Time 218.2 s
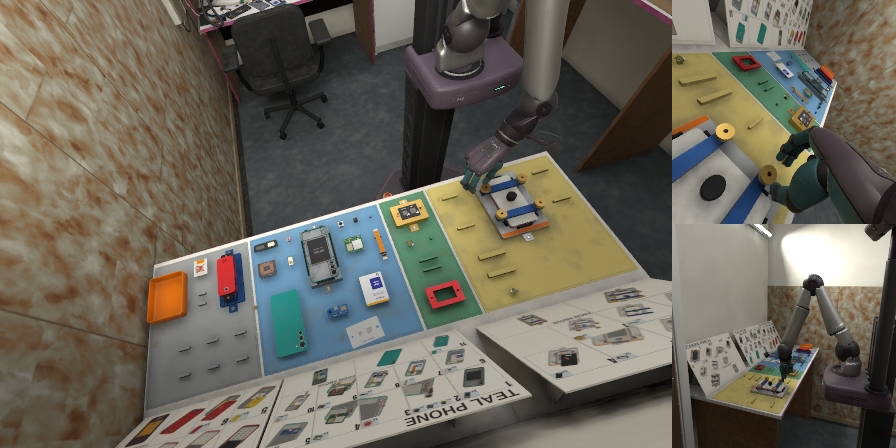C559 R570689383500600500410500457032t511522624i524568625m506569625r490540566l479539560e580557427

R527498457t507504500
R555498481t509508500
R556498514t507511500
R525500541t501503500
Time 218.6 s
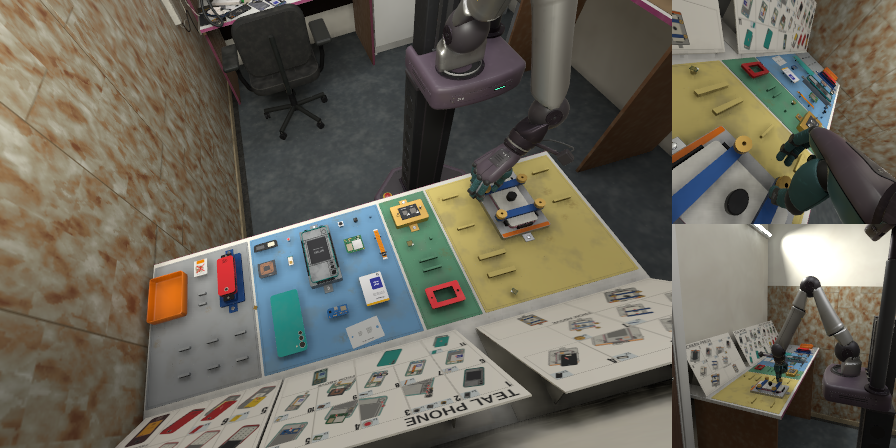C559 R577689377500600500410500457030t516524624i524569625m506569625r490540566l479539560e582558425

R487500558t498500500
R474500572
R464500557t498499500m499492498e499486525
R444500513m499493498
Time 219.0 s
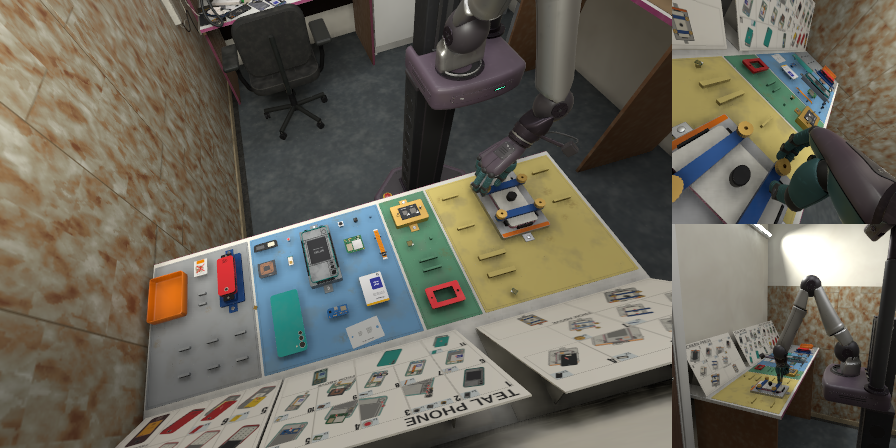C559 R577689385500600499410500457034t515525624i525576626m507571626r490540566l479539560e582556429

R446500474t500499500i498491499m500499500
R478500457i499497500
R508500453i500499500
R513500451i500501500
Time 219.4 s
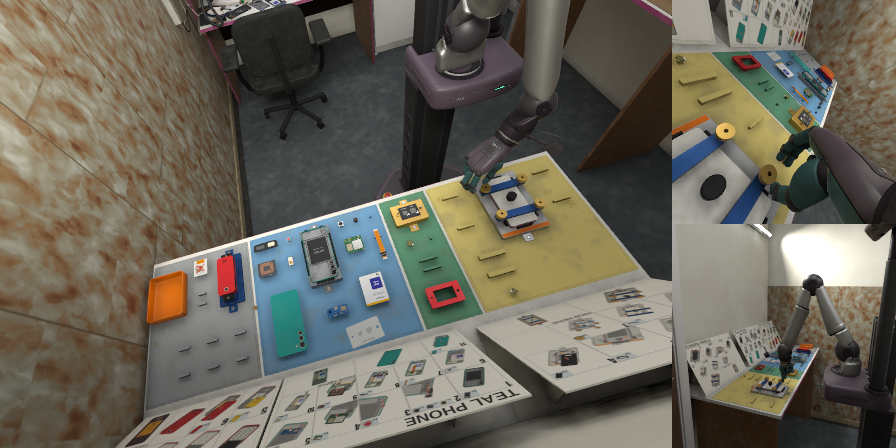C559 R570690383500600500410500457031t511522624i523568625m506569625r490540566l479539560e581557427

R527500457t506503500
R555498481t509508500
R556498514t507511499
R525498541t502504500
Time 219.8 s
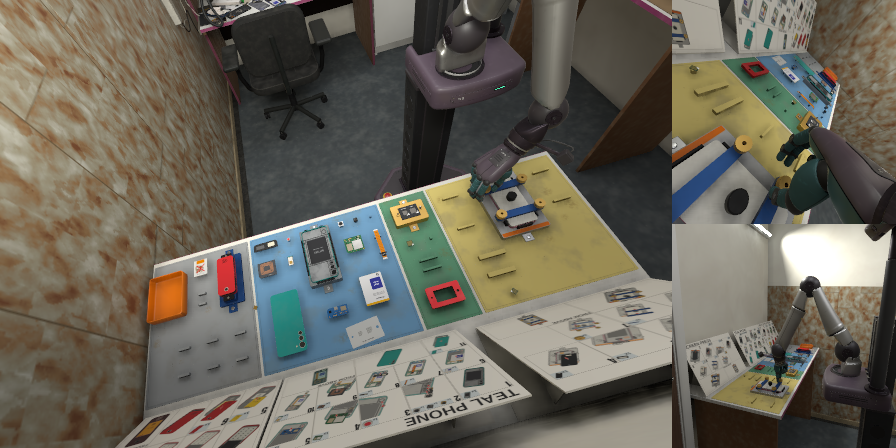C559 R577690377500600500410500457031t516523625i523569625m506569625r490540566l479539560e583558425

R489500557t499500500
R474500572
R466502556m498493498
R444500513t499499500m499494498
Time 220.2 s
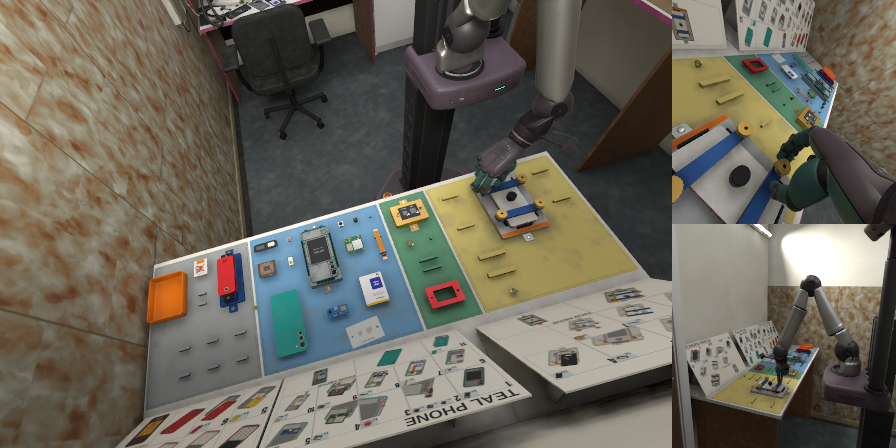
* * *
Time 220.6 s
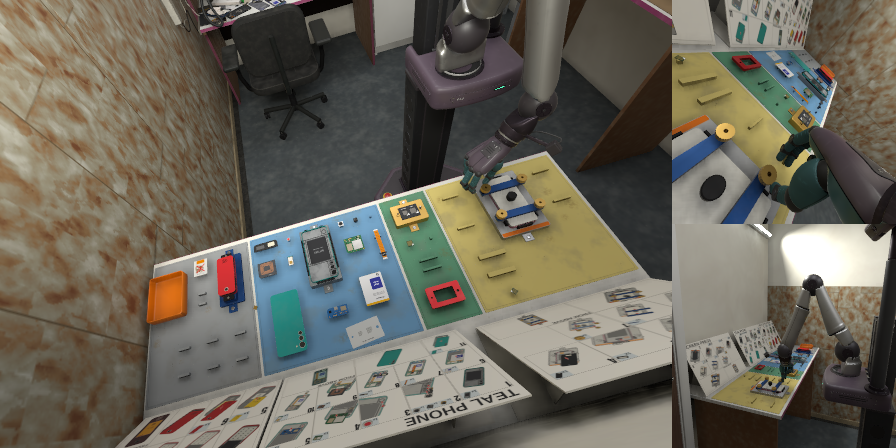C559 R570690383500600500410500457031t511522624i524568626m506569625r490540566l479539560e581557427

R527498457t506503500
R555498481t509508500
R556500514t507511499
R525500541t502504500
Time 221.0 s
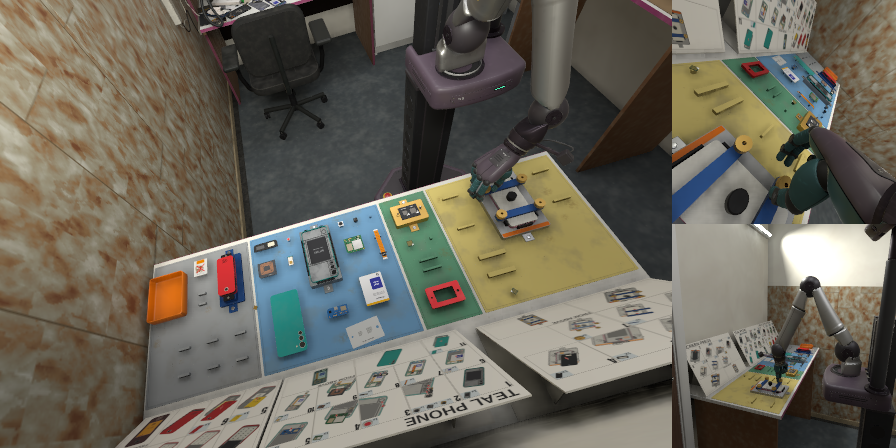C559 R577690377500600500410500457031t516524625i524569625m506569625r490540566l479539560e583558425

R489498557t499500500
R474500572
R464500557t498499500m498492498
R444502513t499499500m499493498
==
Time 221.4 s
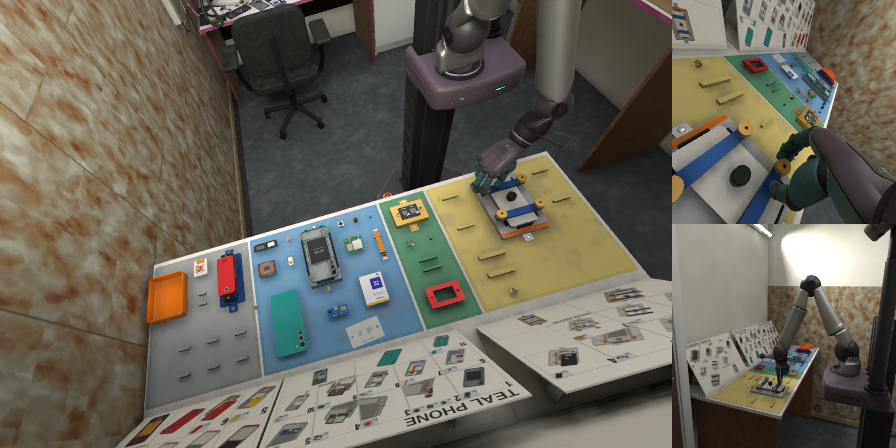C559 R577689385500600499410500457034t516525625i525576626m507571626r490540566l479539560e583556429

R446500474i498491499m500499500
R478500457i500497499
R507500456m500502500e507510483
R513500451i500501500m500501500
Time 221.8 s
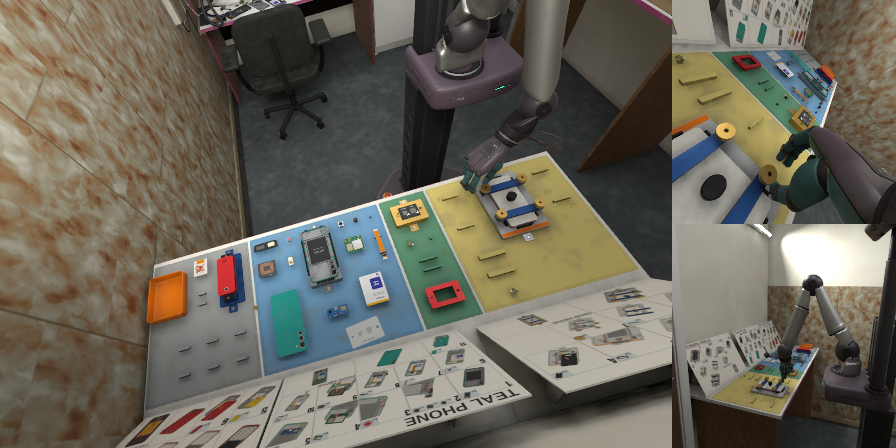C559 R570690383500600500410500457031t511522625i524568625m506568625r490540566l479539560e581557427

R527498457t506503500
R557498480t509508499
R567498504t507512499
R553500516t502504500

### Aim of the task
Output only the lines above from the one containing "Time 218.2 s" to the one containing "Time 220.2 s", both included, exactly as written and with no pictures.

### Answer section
Time 218.2 s
C559 R570689383500600500410500457032t511522624i524568625m506569625r490540566l479539560e580557427

R527498457t507504500
R555498481t509508500
R556498514t507511500
R525500541t501503500
Time 218.6 s
C559 R577689377500600500410500457030t516524624i524569625m506569625r490540566l479539560e582558425

R487500558t498500500
R474500572
R464500557t498499500m499492498e499486525
R444500513m499493498
Time 219.0 s
C559 R577689385500600499410500457034t515525624i525576626m507571626r490540566l479539560e582556429

R446500474t500499500i498491499m500499500
R478500457i499497500
R508500453i500499500
R513500451i500501500
Time 219.4 s
C559 R570690383500600500410500457031t511522624i523568625m506569625r490540566l479539560e581557427

R527500457t506503500
R555498481t509508500
R556498514t507511499
R525498541t502504500
Time 219.8 s
C559 R577690377500600500410500457031t516523625i523569625m506569625r490540566l479539560e583558425

R489500557t499500500
R474500572
R466502556m498493498
R444500513t499499500m499494498
Time 220.2 s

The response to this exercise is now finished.